Open danog opened 1 month ago
Hi,
Thanks for benchmarking this. I would also check this locally. Do you use the default provided config from Cachy? Also, which CPU do you have?
I can only retest on a 9950X currently.
checked also with bin-cpuflags-x86 on the compiled binary:
znver4:
bin-cpuflags-x86 /usr/bin/php
Format: Elf
Architecture: X86_64
Features: INTEL8086 INTEL186 INTEL286 INTEL386 INTEL486 X64 AVX AVX2 AVX512_VBMI AVX512BW AVX512DQ AVX512F AVX512VL BMI1 BMI2 CET_IBT CMOV CPUID FPU FPU287 LZCNT MOVBE MULTIBYTENOP PCLMULQDQ POPCNT SSE XSAVE
Warning: CPUID usage detected. The program can switch instruction sets in runtime.
v4:
Format: Elf
Architecture: X86_64
Features: INTEL8086 INTEL186 INTEL286 INTEL386 INTEL486 X64 AVX AVX2 AVX512BW AVX512DQ AVX512F AVX512VL BMI1 BMI2 CET_IBT CMOV CPUID FPU FPU287 LZCNT MOVBE MULTIBYTENOP PCLMULQDQ POPCNT SSE XSAVE
Warning: CPUID usage detected. The program can switch instruction sets in runtime.
AVX512_VBMI
appears to be aditonally applied according bin-cpuflags-x86. Im not sure tho, if it does show all applied flags.

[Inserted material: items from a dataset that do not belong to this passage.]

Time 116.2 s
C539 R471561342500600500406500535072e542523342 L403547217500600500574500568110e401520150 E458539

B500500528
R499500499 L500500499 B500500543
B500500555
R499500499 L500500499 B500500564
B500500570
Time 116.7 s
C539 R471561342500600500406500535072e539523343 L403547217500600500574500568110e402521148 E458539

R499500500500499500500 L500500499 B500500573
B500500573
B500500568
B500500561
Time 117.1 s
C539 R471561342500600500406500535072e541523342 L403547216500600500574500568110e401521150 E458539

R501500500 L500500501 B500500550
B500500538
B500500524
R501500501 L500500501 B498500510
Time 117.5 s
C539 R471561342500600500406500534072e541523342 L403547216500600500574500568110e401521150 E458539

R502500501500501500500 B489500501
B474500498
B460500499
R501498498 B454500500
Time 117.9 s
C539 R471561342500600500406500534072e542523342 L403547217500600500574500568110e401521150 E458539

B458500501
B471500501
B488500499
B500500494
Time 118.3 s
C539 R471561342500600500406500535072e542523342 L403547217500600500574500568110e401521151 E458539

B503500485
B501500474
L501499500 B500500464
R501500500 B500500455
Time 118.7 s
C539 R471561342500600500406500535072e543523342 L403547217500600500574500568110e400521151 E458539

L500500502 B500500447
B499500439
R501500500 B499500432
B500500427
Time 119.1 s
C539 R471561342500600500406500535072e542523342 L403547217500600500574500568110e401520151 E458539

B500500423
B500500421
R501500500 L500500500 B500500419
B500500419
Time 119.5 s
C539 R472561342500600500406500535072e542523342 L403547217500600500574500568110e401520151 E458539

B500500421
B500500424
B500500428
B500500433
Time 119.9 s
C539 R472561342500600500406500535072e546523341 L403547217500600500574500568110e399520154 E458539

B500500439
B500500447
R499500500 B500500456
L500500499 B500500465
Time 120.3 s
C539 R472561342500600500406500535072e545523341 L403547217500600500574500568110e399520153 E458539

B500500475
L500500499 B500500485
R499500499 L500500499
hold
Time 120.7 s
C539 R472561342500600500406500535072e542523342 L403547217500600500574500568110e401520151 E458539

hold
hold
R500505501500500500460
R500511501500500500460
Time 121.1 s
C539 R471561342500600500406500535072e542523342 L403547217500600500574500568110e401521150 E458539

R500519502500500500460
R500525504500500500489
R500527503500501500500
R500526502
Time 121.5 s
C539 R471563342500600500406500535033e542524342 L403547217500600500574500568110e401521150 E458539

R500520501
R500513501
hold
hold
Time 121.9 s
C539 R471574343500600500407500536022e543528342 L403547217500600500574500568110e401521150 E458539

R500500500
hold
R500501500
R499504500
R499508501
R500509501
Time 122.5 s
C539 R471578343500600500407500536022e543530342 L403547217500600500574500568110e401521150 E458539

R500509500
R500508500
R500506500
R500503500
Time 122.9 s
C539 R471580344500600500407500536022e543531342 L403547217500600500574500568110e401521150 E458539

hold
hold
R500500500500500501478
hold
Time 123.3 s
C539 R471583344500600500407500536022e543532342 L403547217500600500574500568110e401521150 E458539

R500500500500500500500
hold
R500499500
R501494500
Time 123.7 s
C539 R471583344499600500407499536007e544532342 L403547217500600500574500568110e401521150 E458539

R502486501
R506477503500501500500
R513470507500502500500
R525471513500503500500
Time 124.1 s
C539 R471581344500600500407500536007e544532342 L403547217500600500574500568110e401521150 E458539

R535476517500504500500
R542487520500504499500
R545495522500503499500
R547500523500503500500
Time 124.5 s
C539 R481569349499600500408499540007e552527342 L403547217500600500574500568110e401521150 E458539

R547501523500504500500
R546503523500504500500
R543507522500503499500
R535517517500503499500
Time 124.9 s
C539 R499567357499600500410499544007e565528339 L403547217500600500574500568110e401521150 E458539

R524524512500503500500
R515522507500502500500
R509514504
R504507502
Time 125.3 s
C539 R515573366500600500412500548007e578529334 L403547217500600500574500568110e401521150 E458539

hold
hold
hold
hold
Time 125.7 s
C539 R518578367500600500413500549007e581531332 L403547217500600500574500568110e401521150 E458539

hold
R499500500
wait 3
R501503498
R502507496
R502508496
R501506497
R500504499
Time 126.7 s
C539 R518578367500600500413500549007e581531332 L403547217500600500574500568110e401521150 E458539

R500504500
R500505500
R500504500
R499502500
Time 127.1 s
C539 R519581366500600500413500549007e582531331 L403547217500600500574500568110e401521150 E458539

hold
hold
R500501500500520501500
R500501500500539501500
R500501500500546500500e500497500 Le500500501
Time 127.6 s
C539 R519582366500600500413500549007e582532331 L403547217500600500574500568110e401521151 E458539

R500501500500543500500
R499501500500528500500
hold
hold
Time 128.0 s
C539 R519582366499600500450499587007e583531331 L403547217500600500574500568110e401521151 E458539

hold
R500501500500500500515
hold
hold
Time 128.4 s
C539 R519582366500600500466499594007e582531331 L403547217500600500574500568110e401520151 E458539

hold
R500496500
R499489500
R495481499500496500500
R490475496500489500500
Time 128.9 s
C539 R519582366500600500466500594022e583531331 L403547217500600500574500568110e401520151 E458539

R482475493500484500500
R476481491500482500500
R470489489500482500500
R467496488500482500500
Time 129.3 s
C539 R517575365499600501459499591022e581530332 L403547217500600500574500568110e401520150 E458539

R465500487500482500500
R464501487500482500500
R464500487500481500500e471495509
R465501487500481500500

well for us matters if LTO really introduce regression with our php PKGBUILD.
znver4 vs v4 diff can be on the margin of error
Sure, LTO is the real regression, and the margin between znver4 and v4 is small, but it still is significant (and reproducible). I'll publish the scripts and config used for benchmarks in the coming days, in the meantime, I tested on a Ryzen 9 7950X.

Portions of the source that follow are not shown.